SORT Explained: Real-Time Object Tracking in Python

Published May 27, 2025 • 10 min read

In this blog post, you’ll learn about Simple Online and Realtime Tracking (SORT) – a real-time object tracking solution – and how to use it in your next computer vision project. We will cover some basic concepts of tracking, then go into a deep dive of how SORT works, and end with you running SORT in a Colab notebook.

💡

Open the notebook that accompanies this guide.

Object Tracking Overview

Object tracking is a fundamental task in computer vision. It empowers object detection by following an object through time, establishing its trajectory and maintaining its identity across the frames of a video. The ability of tracking objects has a wide array of applications, ranging from player tracking in sports analytics to autonomous driving systems where understanding the movement of pedestrians, vehicles, and other objects is critical for safety and navigation.

0:00

/0:16

The task of accurate real-time tracking has always been a challenging task. While researchers developed different tracking methods to address this, there is a clear need for a method that is both robust and efficient for online real-world applications. This is where Simple Online and Realtime Tracking (SORT) comes into play, proposing a simple approach to tackle the multiple object tracking problem. To use it easily, we can count the Trackers library, which has this and more trackers available for us.

What is SORT?

SORT is a method published in 2017 that took advantage of the advancements in Object Detection, which became faster and more accurate in the time of its release. When it was released, it broke all the benchmarks, becoming the fastest and most accurate. Now it has been surpassed by more complex methods, but it still remains as a strong choice in low resource computing scenarios and in certain problems where it is a natural fit. Let’s take a look at its upsides and downsides:

Pros:

It's Super lightweight: requires little extra memory and runs on CPU.
It's simple: only uses a combination of well-known methods, without special handling of edge cases.
It’s really fast: in the paper (2017) it ran at 260 frames per second, while having a top accuracy.
It's model independent: you can use any Object Detector with it, and it hasn't a trainable model behind.

Cons:

Doesn’t consider appearance features: matching is only based on the position and estimated trajectory of the object.
Can’t handle objects that disappear from the scene: because of the lack of appearance features in the track, once that the object disappears from the scene, there is no mechanism to recover the track.
Might confuse when objects overlap: when 2 trajectories are similar it might confuse because it doesn’t account for object appearance,
Can fail to track objects that have a big change in velocity: this is due to the linear constant velocity model used by the Kalman filter.

How does SORT work?

⚠️

Warning: this is a detailed deep dive on how SORT works. If you want to skip to trying SORT and testing it out on videos, skip to the How to use SORT in Python section.

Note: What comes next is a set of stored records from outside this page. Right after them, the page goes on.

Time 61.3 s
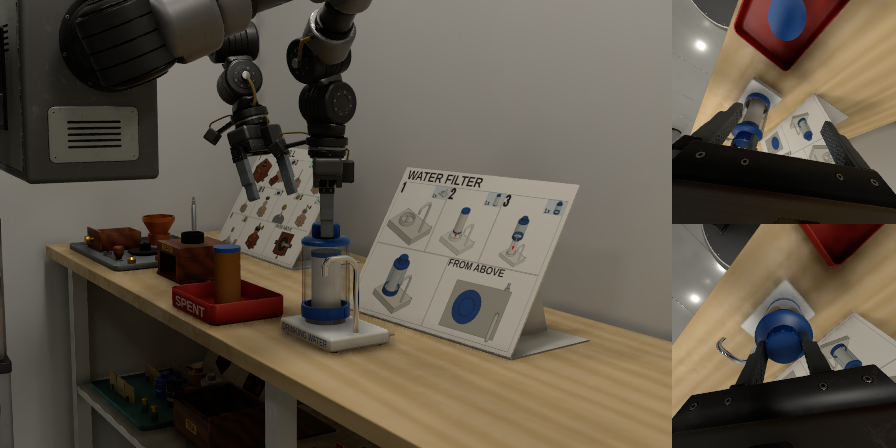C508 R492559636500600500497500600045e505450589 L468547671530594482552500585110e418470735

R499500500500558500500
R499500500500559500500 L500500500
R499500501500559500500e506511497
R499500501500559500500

The main idea is simple, SORT uses a Kalman Filter for estimating how the objects are going to evolve and then these predictions are compared with the actual detected objects, in order to find where the object will be in the following timestep.

This methodology can be decomposed in the following steps:

Detection: use an object detector to detect the bounding boxes.
Prediction: use the Kalman Filter to predict where objects are going to move.
Association: associate the prediction step results with the detection results.
Correction: refine object positions with the Kalman Filter correction step.

Detection

Firstly, we need to detect the objects in the images. For this, the original paper uses Faster Region CNN (FrCNN), but it could really use any object detector like the SOTA detector RF-DETR.

After the model outputs the detected objects they only keep the objects with output probabilities greater than 50% to the tracking framework, but the trackers library lets us vary this threshold.

Prediction

So once that we have the detected objects at time t, we would like to know which of them were present at time t-1 and match them. In order to do this, authors propose to predict where the objects are going to move and then match the ones with the closest IoU between the detected at time t, and the predictions of movement of the objects at time t-1 in what we call the Association Step.

To do this prediction, they propose a linear constant velocity model, which is independent of other objects and camera motion. Then, the optimal velocity for the object is solved with a Kalman Filter.

Kalman Filters

The Kalman Filter is a method to estimate the state of a dynamic system (in our case the position of the object) where you have the equations that describe its approximated behavior and want to refine the estimated state with noisy measurements (the object detections).

Kalman Filters are optimal for linear dynamical systems, and for SORT we make the assumption that we have a linear constant velocity model. This basically consists in assuming that the velocity of the object will remain almost constant, just changing because of a noise term that the model has, and with this velocity it can predict the next position in what we call the prediction step.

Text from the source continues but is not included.